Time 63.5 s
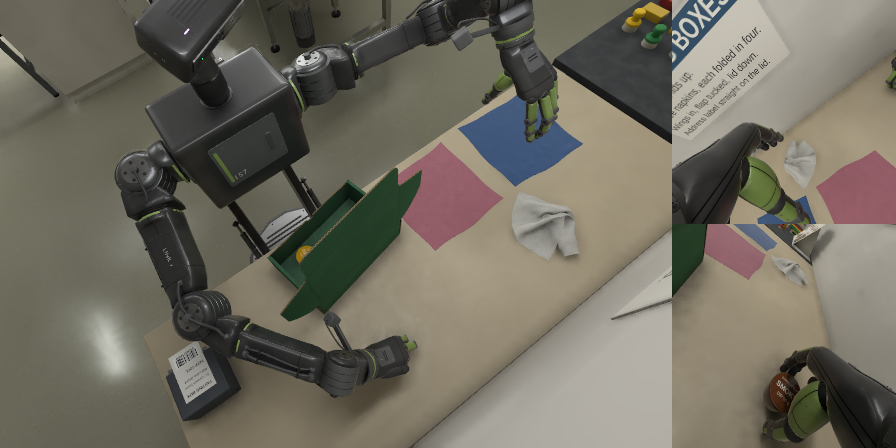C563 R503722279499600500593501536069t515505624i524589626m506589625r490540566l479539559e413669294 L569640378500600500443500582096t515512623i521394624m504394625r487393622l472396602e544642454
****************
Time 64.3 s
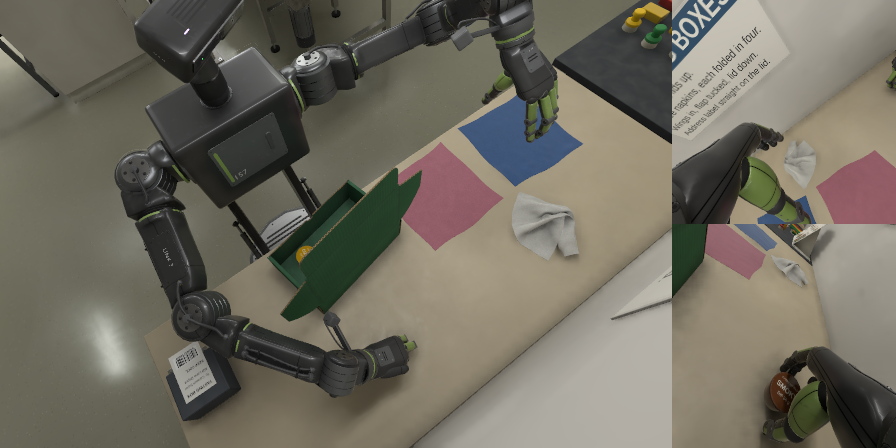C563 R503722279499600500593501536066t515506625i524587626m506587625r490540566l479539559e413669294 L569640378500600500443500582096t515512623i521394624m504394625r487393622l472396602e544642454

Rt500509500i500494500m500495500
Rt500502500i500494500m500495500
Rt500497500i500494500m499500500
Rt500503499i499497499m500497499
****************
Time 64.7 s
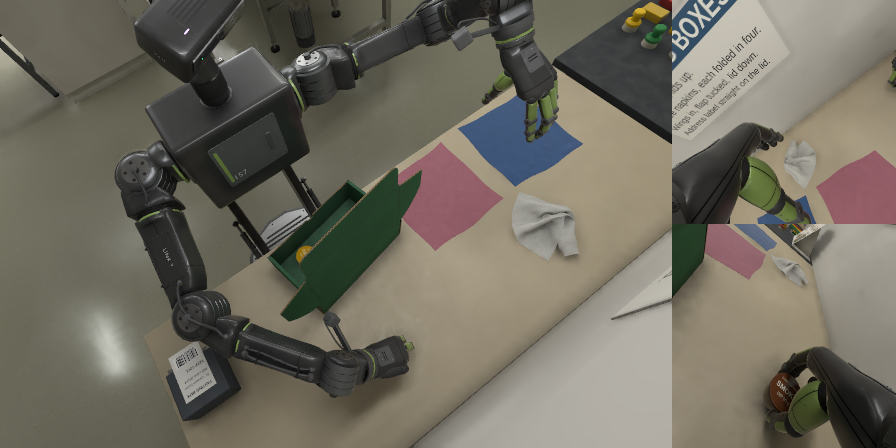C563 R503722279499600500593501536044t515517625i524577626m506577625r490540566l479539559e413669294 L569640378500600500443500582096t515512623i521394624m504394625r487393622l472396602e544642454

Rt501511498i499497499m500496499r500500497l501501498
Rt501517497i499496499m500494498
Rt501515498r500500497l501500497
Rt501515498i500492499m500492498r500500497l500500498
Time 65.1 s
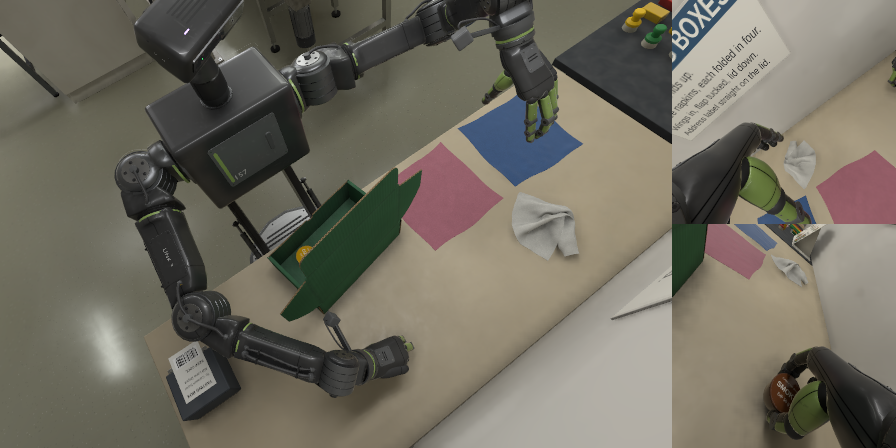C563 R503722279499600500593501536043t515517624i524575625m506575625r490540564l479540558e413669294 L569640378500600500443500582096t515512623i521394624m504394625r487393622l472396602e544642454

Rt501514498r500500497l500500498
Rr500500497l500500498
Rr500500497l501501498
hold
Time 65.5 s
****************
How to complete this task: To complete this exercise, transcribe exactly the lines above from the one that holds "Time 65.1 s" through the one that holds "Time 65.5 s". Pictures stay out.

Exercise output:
Time 65.1 s
C563 R503722279499600500593501536043t515517624i524575625m506575625r490540564l479540558e413669294 L569640378500600500443500582096t515512623i521394624m504394625r487393622l472396602e544642454

Rt501514498r500500497l500500498
Rr500500497l500500498
Rr500500497l501501498
hold
Time 65.5 s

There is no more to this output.